Your interest rate can be adjust upward, if the Loan to Value(LTV) or combined Loan to Value(CLTV) exceeds 80%.

First mortgages with smaller loan amounts will generally have higher interest rates than larger loan amounts on 1st mortgages. Many lenders price these a little higher because there is not as much profit in smaller loan amounts yet there is an equal amount of risk to them.

If you are taking out a second mortgage or a home equity line of credit, you should expect to have a higher interest rate. These loans typically have smaller loan amounts, and are packaged together to be sold in the secondary market.

One of the best ways to lower your interest rate is to raise your credit score. The difference in interest rate between a 620 FICO score and a 720 FICO score can often be 2% or more. Ask your preferred mortgage professional how easily your credit scores can be improved.

Interest rates vary based off of risk, and therefore the riskier the loan being made the higher the interest rate will be. Some other reasons rates can vary is due to mortgage insurance, as a loan with lender paid mortgage insurance will carry with it a higher interest rate to compensate for not having mortgage insurance when the loan to value exceeds 80%.

Interest rates will change due to everchanging market conditions. Some of the lower rates are tied to short term bonds, just as some of the higher rates are tied to longer term bonds.

Mortgage Rates - Mortgage interest rates are derived from a variety of different factors and economic news and generally change throughout the day. Usually a 15 year mortgage term will have a lower interest rate than a 20 year mortgage and the 20 year mortgage will have a better rate than a 30 year mortgage.

The Feds Rate is one of the primary ones that the FOMC uses to influence interest rates and the economy. Flucuations in the Feds rate have a broad effect by influencing the borrowing cost of banks in the lending market, and the returns offered on bank products like COD's, savings accounts, and money market accounts. Changes in the Feds rate and the Discount Rate also effect changes in the Prime Rate. The prime rate is the index used for many credit cards, HELOCS, and personal loans. Many small business loans are also tied to the Prime rate. The 11th District Cost of Funds is often used as an index for adjustable rate mortgages. There are many other indexes to take into consideration as well, and each of them can have an effect on your mortgage rate, if your rate happens to be tied to that index.

Despite common perseption, mortgage rates are not directly tied to the prime interest rate, which is the rate you see commonly being affected by the FED. (Alan Greenspan).

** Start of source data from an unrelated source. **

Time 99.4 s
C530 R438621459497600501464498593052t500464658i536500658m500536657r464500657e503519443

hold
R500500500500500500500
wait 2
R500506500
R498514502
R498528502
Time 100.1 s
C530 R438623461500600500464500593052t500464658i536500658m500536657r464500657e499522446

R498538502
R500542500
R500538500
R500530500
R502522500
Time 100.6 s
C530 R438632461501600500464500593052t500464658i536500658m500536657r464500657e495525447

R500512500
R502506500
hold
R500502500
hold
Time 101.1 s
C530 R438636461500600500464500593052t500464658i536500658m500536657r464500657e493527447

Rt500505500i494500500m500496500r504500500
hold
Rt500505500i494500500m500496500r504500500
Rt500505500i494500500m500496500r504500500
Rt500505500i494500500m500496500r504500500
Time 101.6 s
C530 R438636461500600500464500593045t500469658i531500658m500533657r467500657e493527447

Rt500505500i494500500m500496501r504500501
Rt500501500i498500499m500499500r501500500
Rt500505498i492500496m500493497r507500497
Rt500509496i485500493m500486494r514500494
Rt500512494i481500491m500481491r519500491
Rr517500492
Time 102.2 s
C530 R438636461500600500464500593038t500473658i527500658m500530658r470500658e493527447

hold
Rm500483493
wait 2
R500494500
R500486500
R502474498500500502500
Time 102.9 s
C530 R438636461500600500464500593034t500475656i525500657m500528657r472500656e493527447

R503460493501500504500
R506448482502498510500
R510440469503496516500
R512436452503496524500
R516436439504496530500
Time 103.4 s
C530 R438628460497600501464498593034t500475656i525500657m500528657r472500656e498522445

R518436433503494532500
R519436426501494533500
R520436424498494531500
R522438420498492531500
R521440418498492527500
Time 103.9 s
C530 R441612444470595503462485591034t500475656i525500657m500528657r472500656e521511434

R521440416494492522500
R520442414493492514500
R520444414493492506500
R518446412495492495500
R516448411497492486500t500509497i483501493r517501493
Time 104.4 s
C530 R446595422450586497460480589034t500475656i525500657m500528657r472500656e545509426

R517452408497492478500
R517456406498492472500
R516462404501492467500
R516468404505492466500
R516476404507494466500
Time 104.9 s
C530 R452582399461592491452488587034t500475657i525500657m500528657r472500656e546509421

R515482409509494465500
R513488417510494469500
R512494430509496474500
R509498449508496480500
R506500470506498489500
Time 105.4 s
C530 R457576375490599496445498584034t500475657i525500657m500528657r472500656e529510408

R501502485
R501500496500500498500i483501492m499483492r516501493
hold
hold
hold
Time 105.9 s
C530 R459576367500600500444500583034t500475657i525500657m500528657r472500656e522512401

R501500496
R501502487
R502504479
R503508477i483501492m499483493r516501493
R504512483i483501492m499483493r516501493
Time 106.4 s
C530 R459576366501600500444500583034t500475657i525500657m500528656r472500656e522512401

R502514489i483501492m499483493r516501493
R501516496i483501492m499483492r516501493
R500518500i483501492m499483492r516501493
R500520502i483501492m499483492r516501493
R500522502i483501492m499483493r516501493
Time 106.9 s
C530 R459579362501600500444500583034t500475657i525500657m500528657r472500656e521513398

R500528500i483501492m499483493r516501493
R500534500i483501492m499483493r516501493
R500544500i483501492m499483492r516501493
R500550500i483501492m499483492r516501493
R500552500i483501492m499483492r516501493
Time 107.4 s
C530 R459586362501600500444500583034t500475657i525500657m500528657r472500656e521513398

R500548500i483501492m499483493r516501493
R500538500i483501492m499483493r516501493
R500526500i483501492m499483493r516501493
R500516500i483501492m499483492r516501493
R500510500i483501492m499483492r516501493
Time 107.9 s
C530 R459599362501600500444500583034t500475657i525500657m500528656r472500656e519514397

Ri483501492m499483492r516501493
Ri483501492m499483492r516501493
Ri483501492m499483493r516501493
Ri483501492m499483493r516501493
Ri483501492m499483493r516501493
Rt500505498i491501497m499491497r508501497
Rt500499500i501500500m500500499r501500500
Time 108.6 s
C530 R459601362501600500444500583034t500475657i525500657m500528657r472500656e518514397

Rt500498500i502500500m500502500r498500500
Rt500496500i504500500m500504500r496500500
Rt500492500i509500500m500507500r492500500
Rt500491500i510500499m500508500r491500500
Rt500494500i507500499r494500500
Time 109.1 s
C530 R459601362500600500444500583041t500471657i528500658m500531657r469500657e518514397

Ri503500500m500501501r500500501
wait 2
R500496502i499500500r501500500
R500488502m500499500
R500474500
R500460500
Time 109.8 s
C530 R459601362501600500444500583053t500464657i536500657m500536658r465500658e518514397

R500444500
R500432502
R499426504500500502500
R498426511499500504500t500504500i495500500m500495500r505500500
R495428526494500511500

In most cases, the interest rates of a Hybrid mortgage or an Adjustable Rate Mortgage (ARM) are lower than that of a Fixed Rate Mortgage (FRM). This is the banks' way of rewarding borrowers who are willing to take on some of the risks of an ever moving interest environment.

Most lenders update their rates every day. A broker is not limited to the small number of programs normally available from a specific lender. A broker will usually offer you more competitive rates.

Mortgage interest rates will vary from lender to lender. They also will vary depending on the borrower's credit history and the collateral being used to secure the loan.

Mortgage rates can vary depending on the percentage of the home's value that you wish to borrow. For example, if you put 20% down on a purchase, your rate will be better than if you put 5% down.

Mortgage brokers generally get the same mortgage rates since they all have access to the same lenders. However, if you go to one mortgage broker on one day and another mortgage broker on the next day, you may be quoted different rates because mortgage rates can change daily.

Mortgage rates vary depending on your credit score. If your credit score is less than average, you will not be able to get the lowest rate available to people with excellent credit scores.